Ask HN: How do you prevent the impact of social media on your children?
334 points ·
justneedaname
· 22 days ago
I don't yet have children but having grown up during the rise of social media, it's clear to me that the way it is used now by young children and teens has transformed even from when I was their age (approx 10 years ago).
It worries me for when I myself have to manage their exposure to things like this. On one hand, I feel it would be in their best interests to be completely shielded from it as I personally feel it isn't beneficial for them on the whole at that age.
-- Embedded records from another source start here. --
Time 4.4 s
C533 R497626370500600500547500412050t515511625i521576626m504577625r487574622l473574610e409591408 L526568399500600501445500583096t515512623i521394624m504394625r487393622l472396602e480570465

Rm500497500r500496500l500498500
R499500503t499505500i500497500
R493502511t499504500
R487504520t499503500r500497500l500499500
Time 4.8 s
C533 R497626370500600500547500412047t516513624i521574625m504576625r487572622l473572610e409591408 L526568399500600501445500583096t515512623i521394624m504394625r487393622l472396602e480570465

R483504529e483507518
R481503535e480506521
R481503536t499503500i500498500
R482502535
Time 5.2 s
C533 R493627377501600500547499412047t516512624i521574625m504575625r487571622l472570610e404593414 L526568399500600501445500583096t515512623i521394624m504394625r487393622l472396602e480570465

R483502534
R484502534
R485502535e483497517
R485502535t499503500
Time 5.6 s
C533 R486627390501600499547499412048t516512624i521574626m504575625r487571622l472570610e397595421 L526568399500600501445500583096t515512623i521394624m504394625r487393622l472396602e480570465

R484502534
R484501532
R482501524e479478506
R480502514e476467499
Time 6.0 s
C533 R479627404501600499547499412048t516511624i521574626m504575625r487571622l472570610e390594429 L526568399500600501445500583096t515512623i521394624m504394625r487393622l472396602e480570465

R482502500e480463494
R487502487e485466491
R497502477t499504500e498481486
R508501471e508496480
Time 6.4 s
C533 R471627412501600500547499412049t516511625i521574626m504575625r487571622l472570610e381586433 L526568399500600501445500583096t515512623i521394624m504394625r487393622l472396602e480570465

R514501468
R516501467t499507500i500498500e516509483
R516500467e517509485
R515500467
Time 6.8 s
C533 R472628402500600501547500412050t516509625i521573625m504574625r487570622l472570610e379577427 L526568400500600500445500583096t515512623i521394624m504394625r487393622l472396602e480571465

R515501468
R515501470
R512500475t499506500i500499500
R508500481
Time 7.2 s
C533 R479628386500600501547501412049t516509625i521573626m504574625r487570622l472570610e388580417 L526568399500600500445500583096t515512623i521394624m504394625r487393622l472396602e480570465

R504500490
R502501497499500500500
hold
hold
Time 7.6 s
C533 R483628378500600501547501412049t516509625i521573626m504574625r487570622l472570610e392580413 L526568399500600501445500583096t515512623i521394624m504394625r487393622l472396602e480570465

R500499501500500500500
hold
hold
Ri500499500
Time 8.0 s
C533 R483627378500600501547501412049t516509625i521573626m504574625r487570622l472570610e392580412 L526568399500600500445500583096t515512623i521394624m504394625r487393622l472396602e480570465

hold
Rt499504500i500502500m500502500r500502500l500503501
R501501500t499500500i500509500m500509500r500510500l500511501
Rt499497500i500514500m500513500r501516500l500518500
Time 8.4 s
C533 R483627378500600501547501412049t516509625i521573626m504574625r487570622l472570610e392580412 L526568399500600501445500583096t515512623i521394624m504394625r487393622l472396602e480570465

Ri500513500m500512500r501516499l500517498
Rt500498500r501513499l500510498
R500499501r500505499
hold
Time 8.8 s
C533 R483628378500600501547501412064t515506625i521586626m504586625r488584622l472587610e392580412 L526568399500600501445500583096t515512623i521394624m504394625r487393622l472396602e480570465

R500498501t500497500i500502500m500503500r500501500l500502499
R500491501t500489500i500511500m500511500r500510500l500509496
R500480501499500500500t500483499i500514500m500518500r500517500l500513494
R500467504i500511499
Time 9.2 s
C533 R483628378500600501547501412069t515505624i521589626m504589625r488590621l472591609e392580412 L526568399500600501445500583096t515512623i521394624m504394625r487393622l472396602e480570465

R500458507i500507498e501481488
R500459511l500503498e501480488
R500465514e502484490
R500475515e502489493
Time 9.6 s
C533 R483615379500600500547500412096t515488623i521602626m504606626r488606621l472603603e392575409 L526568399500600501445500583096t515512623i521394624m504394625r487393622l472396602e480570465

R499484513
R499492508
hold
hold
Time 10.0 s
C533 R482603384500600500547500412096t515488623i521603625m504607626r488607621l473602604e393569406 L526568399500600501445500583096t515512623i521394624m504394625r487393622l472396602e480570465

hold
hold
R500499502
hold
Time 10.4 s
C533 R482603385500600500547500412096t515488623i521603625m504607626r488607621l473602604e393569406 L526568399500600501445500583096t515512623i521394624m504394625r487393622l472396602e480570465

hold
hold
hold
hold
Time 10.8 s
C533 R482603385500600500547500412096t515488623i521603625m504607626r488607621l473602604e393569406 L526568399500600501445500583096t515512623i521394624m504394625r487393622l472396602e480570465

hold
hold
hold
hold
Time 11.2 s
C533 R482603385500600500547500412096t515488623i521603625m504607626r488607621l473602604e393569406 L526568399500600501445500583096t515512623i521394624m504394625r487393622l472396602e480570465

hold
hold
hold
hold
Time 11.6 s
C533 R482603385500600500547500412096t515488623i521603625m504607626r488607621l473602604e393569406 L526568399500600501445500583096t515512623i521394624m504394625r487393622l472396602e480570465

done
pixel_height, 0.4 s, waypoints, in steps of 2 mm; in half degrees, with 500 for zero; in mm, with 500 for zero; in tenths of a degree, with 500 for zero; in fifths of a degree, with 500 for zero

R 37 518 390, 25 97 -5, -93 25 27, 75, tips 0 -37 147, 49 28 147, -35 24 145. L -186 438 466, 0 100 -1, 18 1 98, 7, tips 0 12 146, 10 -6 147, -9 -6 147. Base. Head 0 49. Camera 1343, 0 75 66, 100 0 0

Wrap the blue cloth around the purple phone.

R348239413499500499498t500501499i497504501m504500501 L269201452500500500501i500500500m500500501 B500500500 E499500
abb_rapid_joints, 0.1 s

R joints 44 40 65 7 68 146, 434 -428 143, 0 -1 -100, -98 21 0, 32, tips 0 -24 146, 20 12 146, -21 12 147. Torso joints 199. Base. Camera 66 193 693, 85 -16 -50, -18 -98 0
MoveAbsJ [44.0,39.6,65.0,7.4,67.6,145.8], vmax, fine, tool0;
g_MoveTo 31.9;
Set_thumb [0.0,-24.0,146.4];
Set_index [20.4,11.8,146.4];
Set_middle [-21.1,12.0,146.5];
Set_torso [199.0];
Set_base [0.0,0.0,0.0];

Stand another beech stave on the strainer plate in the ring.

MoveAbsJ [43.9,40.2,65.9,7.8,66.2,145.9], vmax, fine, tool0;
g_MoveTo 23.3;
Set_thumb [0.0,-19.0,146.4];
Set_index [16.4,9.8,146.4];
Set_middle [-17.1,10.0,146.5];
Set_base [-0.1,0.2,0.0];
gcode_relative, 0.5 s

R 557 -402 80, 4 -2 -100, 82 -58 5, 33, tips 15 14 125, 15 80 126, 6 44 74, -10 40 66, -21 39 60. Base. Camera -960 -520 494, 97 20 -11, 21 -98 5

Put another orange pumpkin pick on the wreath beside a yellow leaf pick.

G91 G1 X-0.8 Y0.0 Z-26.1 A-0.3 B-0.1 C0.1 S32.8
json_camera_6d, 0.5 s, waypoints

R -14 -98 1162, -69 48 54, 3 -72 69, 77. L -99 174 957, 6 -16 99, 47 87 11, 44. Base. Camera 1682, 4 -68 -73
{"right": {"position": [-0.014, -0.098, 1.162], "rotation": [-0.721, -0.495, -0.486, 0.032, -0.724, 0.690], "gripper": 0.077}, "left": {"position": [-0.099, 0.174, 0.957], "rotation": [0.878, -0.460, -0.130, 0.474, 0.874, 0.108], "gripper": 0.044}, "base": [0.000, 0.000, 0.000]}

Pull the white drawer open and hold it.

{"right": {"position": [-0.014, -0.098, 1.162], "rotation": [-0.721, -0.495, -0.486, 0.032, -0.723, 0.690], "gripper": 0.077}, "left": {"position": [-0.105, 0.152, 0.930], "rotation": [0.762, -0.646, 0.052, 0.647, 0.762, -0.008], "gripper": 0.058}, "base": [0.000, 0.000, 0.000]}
However, it's undeniable that at that age it's all about fitting in and it would likely make them feel like a bit of an outcast if I were to limit them from being a part of it, like I imagine every other kid would be.I'm curious to know what kinds of methods you have implemented to manage this or whether you feel the same as me
scop ·21 days ago
1. I've developed a analog->digital path for my kids. Before they can get a music player, they get a CD player. Before they get video games, they get board games. And then, for video games, before they get Super Mario Odyssey they get the original Super Mario Bros. Each of these "first they get" is a long period. Years long. Give them something that has limitations so they can truly explore it. Find the nooks and crannies of something. Make up their own weird little things within that limitation. And then, back to music, I want my kids to know what a musical album is, know how to savor the highs and the lows, how sometimes certain tracks mean more to you based on your mood or life-stage, then just an endless playlist of newness.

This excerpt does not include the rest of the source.